Oh ya, no, 100%. The company is still a for-profit corporation that needs to make ends meet come the 31st. The userbase is what I’m talking about there, and specifically their unprincipled stance wrt corporate control, in paying lip-service to hating corpos, yet wanting everything to be structured around a centralized entity and team who makes it easy to blame someone (1) for anything that goes wrong.
Main positive thing I’ve heard is that it has a different vibe and culture that some might find more open and fun and sometimes even less problematic. That’s just hearsay, I’m not on there, but I’ve heard it from people I like and trust (on masto).
Yeah it’s basically old twitter before all the political drama and bots. The discover tab isn’t full of rage bait. I expect if you stop needing an invite to get in it’ll go down hill quickly.
Invites are really common on other sites now that a critical mass has been reached where people have invited everyone they know who is interested already and are like selling them, there are already accounts that farm engagement on there like “funny cat pics of the day” or something and it will indeed have some cat pics taken from wherever but the point of the account is to follow thousands of accounts to get followed back, and thereby build a following to sell off. It’s an extremely clumsy strategy but it’s being pursued often enough that you can’t just assume a bluesky account isn’t a bad actor. So if that is the threshold then it’s already been reached.

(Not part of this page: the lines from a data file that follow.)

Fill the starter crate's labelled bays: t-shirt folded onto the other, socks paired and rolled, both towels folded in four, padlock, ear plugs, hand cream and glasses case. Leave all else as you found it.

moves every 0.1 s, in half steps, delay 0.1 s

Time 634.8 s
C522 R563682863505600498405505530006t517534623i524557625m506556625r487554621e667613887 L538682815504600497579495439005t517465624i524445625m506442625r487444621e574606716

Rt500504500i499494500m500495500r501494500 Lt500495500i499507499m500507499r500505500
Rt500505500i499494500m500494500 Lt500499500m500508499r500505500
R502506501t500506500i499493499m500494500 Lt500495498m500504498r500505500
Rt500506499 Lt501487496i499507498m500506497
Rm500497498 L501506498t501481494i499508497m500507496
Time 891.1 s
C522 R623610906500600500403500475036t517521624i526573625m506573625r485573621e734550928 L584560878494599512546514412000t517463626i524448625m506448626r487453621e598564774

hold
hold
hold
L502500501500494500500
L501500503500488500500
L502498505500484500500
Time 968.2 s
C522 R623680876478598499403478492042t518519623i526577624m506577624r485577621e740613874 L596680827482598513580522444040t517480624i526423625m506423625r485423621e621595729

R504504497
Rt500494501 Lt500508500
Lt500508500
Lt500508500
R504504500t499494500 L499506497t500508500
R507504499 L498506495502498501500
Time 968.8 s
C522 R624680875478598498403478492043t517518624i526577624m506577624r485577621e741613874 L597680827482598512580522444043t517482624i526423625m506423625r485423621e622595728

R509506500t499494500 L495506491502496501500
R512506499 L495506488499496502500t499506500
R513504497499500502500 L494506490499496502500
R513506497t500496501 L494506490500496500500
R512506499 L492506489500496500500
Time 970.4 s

Tho I agree with all the comments I have to say the general vibe of bluesky is more playful and fun compared to mastadon, perhaps its just my bias. But just like lemmy generally feels like a nice place to be so does bluesky- the vibe feels inviting.
I’ve got an account on Bluesky and I’m not sure if I agree. Like 90% of the posts I’ve seen on there are about Bluesky itself, there wasn’t really anything beyond that.
I think the issue is that there's a slow trickle of people who have just gotten in and go "Wow I just got in, has anyone got any tips?"
Find one or more feeds you like and pin them. I use the newly created For You feed (which algorithmically puts stuff there it thinks you will like) and a couple of topical feeds that are specific to my interests. I think it's great. Way more content that I care about than there ever was on twitter, and way way more engagement between folks.
I'm a big proponent of Mastodon/Firefish in general, but while they win in volume, Bluesky is already pulling ahead for me in signal to noise ratio. (I think that's very subjective to what things interest you, so YMMV.)
My instance is great, although I wish we would switch to glitch-soc so we could have instance-only visibility on posts. I don’t really see much inter-instance drama and I generally don’t get harassed by people who think I need to post a certain way (maybe because I’ve been on Masto since 2018 and they have been on less than a year?)
But those are still legitimate problems for a lot of people.
Are you referring to Jack Dorsey? He’s not the owner, he just gave them grant money in the beginning. It’s a non-profit so technically no individual “owns” it.
“Prior to the seed round, Bluesky’s website described the company as a Public Benefit LLC owned by Graber and other Bluesky employees.[33] Post-seed round, the company describes itself as a public-benefit C Corp.”